Federal Debt versus Tax rates

I've heard a few people speculating that our rising national debt will inevitably cause our tax rates to go up. That seems to make sense doesn't it? I mean we can't keep piling up debt and then somehow magically not have to pay it back sooner or later. So it seems obvious that taxes could rise in the future in order to pay that debt. But taxes won't necessarily go up as a reflection of our national debt.

There are 2 major factors that work for us as far as the future of the national debt: Inflation & Growth.

Inflation. Over time inflation will make the amount of debt we have seem like smaller figure. As an example look at the debt we had as a nation after WW2. Back in 1946 our national debt was about $271B. That doesn't seem like all that much right now does it? Our debt sits at over $10 Trillion and counting. So the amount from 1946 is tiny by comparison. But back in 1946 that $271B was over 120% of our total GDP. So relatively speaking the national debt was higher then than it is now.

Growing population base. As years go by our population grows and that means there are more and more people to spread the debt over. Lets look again at the debt after WWII. In 1946 the national debt was $271B and there were about 141 million people in the country. So that equates to $1921 per capita. Today there are over 300 million people. If we'd held that $271B for 63 years and did nothing but pay interest then it would be only $903 per capita.

You could compare the national debt to paying off a home mortgage. You make payments for 30 years. The payments are fixed so over time as inflation increases prices the amount of our payment feels like less and less every year. Plus the size of our national household is growing so there are more and more people to help contribute to paying the debt.

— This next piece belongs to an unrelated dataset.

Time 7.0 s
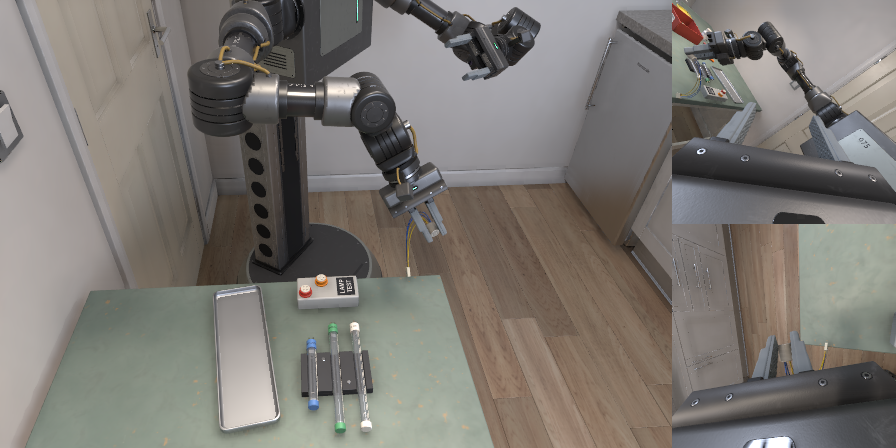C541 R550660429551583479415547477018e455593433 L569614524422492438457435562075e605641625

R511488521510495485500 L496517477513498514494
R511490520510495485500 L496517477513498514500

Another piece of good evidence that tax rates won't necessarily go up in the future due to our national debt is that taxes haven't reflected our debt in the past. There isn't a direct correlation between the two. Simply looking at how middle class tax rates and national debt side by side over the past 60 or so years. The other day I talked about the marginal tax rate for median income levels. If you take that data and show it compared to the national debt as a % of GDP you can see it here from 1947 to around 2008:

As you can see there is pretty much no direct correlation between middle class tax rates and the national debt. The national debt as a % of GDP has gone up and down and up over the decades but the middle class marginal tax level has not gone up or down proportionally. The tax rates have remained relatively flat over the decades staying in a range between 15-28%.

I don't think there is any particular reason to think simply because our debt is going up that this will inevitably cause tax rates to increase in the future.

I got the debt as % of GDP figures from Table 7.1 in the Historical Tables document from the Whitehouse.Gov site. I'm only showing the actual figures for the debt up through 2007 and I'm not including the estimated figures or most recent #'s.